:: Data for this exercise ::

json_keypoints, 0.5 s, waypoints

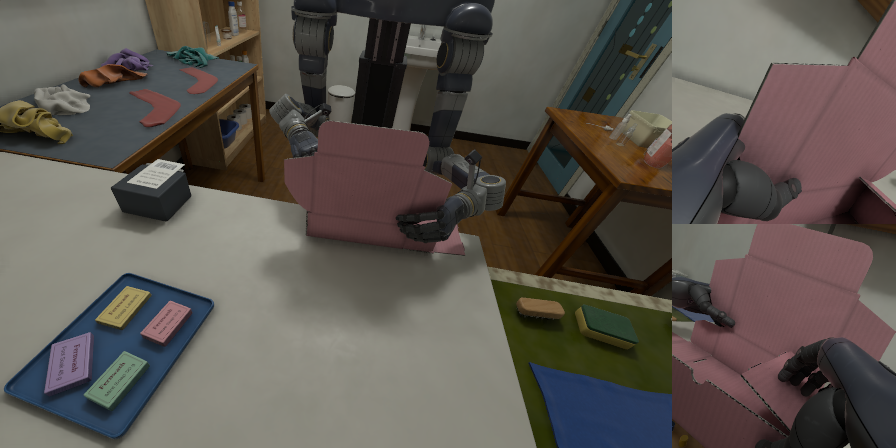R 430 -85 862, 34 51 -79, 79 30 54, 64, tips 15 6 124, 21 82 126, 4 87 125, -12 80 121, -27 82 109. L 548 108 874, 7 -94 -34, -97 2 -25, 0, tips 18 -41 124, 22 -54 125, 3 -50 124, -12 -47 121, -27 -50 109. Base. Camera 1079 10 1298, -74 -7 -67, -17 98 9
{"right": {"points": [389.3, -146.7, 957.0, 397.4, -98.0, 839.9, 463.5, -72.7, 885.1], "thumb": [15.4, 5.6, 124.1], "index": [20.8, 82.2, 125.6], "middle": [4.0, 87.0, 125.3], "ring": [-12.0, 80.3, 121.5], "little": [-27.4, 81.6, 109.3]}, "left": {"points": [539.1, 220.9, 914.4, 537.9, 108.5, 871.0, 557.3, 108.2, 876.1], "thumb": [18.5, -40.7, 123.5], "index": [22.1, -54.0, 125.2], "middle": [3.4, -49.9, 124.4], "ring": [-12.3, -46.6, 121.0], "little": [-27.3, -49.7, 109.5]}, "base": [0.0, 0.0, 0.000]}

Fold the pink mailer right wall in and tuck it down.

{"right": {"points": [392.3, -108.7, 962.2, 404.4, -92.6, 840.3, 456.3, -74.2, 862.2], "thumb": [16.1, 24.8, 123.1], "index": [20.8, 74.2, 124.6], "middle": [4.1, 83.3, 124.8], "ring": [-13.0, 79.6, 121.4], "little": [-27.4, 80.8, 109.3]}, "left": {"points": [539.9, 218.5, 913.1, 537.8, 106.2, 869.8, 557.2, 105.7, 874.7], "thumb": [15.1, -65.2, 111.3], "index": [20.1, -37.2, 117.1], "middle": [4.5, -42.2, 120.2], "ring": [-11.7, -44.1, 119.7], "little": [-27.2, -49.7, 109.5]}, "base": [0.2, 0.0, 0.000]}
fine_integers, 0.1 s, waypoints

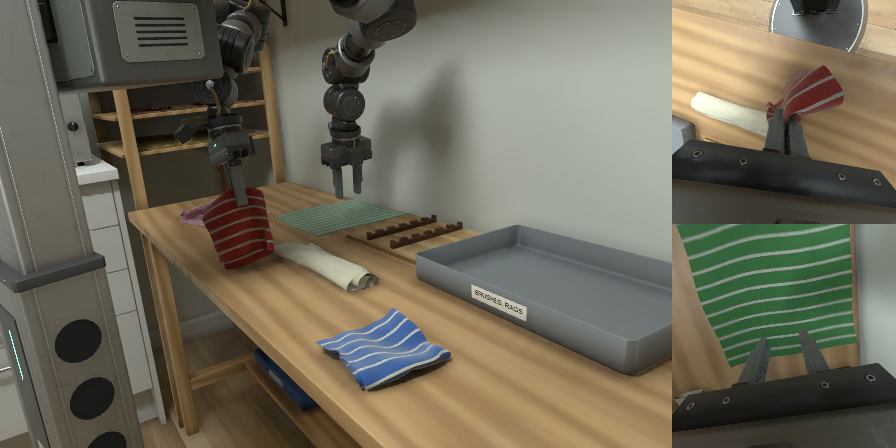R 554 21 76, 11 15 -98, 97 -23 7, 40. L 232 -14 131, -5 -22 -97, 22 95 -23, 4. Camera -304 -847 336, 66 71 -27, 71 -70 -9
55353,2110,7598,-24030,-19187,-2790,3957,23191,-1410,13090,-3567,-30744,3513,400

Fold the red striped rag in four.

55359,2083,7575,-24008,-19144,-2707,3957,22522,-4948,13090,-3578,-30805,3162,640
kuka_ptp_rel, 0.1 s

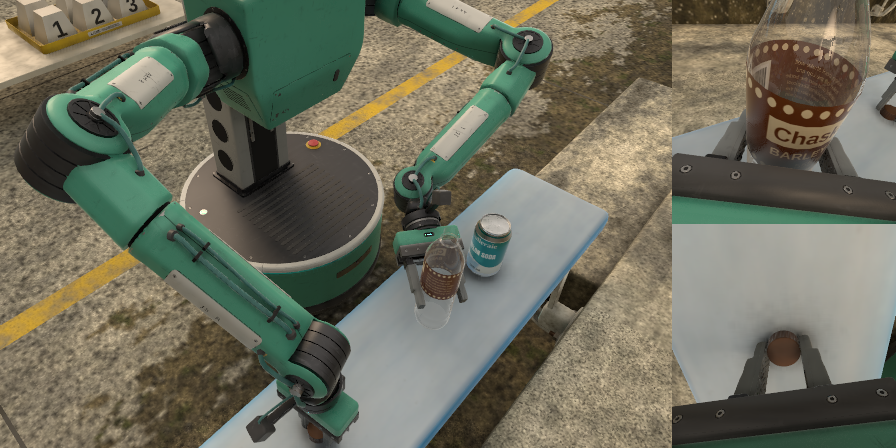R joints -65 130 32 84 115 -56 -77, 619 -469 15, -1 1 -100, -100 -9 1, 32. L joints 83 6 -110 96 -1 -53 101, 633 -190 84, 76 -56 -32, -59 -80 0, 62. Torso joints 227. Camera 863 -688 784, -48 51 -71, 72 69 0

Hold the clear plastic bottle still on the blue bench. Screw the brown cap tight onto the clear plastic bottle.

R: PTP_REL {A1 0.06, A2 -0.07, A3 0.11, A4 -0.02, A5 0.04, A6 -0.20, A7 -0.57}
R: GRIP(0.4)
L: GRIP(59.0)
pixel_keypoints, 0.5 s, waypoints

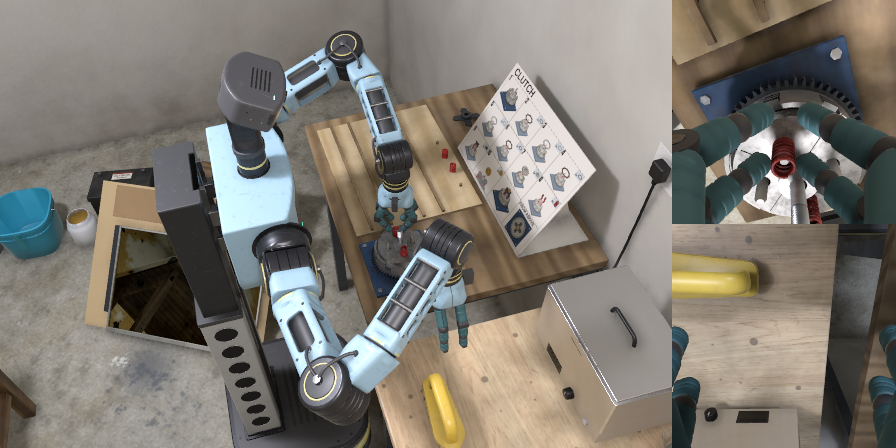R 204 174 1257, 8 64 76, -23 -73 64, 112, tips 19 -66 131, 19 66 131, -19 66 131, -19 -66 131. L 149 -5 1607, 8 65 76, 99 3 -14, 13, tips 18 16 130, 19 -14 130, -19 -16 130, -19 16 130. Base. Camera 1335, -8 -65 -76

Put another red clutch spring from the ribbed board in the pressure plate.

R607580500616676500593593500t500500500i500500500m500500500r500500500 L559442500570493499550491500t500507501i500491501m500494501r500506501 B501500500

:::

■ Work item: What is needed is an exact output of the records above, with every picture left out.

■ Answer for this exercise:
json_keypoints, 0.5 s, waypoints

R 430 -85 862, 34 51 -79, 79 30 54, 64, tips 15 6 124, 21 82 126, 4 87 125, -12 80 121, -27 82 109. L 548 108 874, 7 -94 -34, -97 2 -25, 0, tips 18 -41 124, 22 -54 125, 3 -50 124, -12 -47 121, -27 -50 109. Base. Camera 1079 10 1298, -74 -7 -67, -17 98 9
{"right": {"points": [389.3, -146.7, 957.0, 397.4, -98.0, 839.9, 463.5, -72.7, 885.1], "thumb": [15.4, 5.6, 124.1], "index": [20.8, 82.2, 125.6], "middle": [4.0, 87.0, 125.3], "ring": [-12.0, 80.3, 121.5], "little": [-27.4, 81.6, 109.3]}, "left": {"points": [539.1, 220.9, 914.4, 537.9, 108.5, 871.0, 557.3, 108.2, 876.1], "thumb": [18.5, -40.7, 123.5], "index": [22.1, -54.0, 125.2], "middle": [3.4, -49.9, 124.4], "ring": [-12.3, -46.6, 121.0], "little": [-27.3, -49.7, 109.5]}, "base": [0.0, 0.0, 0.000]}

Fold the pink mailer right wall in and tuck it down.

{"right": {"points": [392.3, -108.7, 962.2, 404.4, -92.6, 840.3, 456.3, -74.2, 862.2], "thumb": [16.1, 24.8, 123.1], "index": [20.8, 74.2, 124.6], "middle": [4.1, 83.3, 124.8], "ring": [-13.0, 79.6, 121.4], "little": [-27.4, 80.8, 109.3]}, "left": {"points": [539.9, 218.5, 913.1, 537.8, 106.2, 869.8, 557.2, 105.7, 874.7], "thumb": [15.1, -65.2, 111.3], "index": [20.1, -37.2, 117.1], "middle": [4.5, -42.2, 120.2], "ring": [-11.7, -44.1, 119.7], "little": [-27.2, -49.7, 109.5]}, "base": [0.2, 0.0, 0.000]}
fine_integers, 0.1 s, waypoints

R 554 21 76, 11 15 -98, 97 -23 7, 40. L 232 -14 131, -5 -22 -97, 22 95 -23, 4. Camera -304 -847 336, 66 71 -27, 71 -70 -9
55353,2110,7598,-24030,-19187,-2790,3957,23191,-1410,13090,-3567,-30744,3513,400

Fold the red striped rag in four.

55359,2083,7575,-24008,-19144,-2707,3957,22522,-4948,13090,-3578,-30805,3162,640
kuka_ptp_rel, 0.1 s

R joints -65 130 32 84 115 -56 -77, 619 -469 15, -1 1 -100, -100 -9 1, 32. L joints 83 6 -110 96 -1 -53 101, 633 -190 84, 76 -56 -32, -59 -80 0, 62. Torso joints 227. Camera 863 -688 784, -48 51 -71, 72 69 0

Hold the clear plastic bottle still on the blue bench. Screw the brown cap tight onto the clear plastic bottle.

R: PTP_REL {A1 0.06, A2 -0.07, A3 0.11, A4 -0.02, A5 0.04, A6 -0.20, A7 -0.57}
R: GRIP(0.4)
L: GRIP(59.0)
pixel_keypoints, 0.5 s, waypoints

R 204 174 1257, 8 64 76, -23 -73 64, 112, tips 19 -66 131, 19 66 131, -19 66 131, -19 -66 131. L 149 -5 1607, 8 65 76, 99 3 -14, 13, tips 18 16 130, 19 -14 130, -19 -16 130, -19 16 130. Base. Camera 1335, -8 -65 -76

Put another red clutch spring from the ribbed board in the pressure plate.

R607580500616676500593593500t500500500i500500500m500500500r500500500 L559442500570493499550491500t500507501i500491501m500494501r500506501 B501500500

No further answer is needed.